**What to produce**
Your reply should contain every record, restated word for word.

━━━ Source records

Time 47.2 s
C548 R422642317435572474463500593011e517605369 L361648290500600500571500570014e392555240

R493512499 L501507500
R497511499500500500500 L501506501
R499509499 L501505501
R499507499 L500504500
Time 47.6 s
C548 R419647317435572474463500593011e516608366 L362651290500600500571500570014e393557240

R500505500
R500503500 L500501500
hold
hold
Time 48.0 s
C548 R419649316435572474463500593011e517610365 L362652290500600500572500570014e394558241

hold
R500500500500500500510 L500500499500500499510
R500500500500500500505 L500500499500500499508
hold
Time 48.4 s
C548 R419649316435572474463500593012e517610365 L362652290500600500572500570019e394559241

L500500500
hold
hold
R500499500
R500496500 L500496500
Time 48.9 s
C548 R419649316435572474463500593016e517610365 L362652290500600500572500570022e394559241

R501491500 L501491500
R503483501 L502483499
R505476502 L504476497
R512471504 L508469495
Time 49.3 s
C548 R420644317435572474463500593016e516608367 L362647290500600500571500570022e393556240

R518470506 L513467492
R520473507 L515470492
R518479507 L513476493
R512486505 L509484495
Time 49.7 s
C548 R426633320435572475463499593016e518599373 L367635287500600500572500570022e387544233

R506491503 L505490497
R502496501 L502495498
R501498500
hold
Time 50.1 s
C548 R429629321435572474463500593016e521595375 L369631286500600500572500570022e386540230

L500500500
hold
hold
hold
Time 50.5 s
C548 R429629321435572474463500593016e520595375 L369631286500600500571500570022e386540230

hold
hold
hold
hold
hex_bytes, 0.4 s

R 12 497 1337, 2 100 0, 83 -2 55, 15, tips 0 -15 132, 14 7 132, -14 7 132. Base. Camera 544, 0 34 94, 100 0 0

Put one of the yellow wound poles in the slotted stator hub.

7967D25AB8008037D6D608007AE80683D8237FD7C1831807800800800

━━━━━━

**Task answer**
Time 47.2 s
C548 R422642317435572474463500593011e517605369 L361648290500600500571500570014e392555240

R493512499 L501507500
R497511499500500500500 L501506501
R499509499 L501505501
R499507499 L500504500
Time 47.6 s
C548 R419647317435572474463500593011e516608366 L362651290500600500571500570014e393557240

R500505500
R500503500 L500501500
hold
hold
Time 48.0 s
C548 R419649316435572474463500593011e517610365 L362652290500600500572500570014e394558241

hold
R500500500500500500510 L500500499500500499510
R500500500500500500505 L500500499500500499508
hold
Time 48.4 s
C548 R419649316435572474463500593012e517610365 L362652290500600500572500570019e394559241

L500500500
hold
hold
R500499500
R500496500 L500496500
Time 48.9 s
C548 R419649316435572474463500593016e517610365 L362652290500600500572500570022e394559241

R501491500 L501491500
R503483501 L502483499
R505476502 L504476497
R512471504 L508469495
Time 49.3 s
C548 R420644317435572474463500593016e516608367 L362647290500600500571500570022e393556240

R518470506 L513467492
R520473507 L515470492
R518479507 L513476493
R512486505 L509484495
Time 49.7 s
C548 R426633320435572475463499593016e518599373 L367635287500600500572500570022e387544233

R506491503 L505490497
R502496501 L502495498
R501498500
hold
Time 50.1 s
C548 R429629321435572474463500593016e521595375 L369631286500600500572500570022e386540230

L500500500
hold
hold
hold
Time 50.5 s
C548 R429629321435572474463500593016e520595375 L369631286500600500571500570022e386540230

hold
hold
hold
hold
hex_bytes, 0.4 s

R 12 497 1337, 2 100 0, 83 -2 55, 15, tips 0 -15 132, 14 7 132, -14 7 132. Base. Camera 544, 0 34 94, 100 0 0

Put one of the yellow wound poles in the slotted stator hub.

7967D25AB8008037D6D608007AE80683D8237FD7C1831807800800800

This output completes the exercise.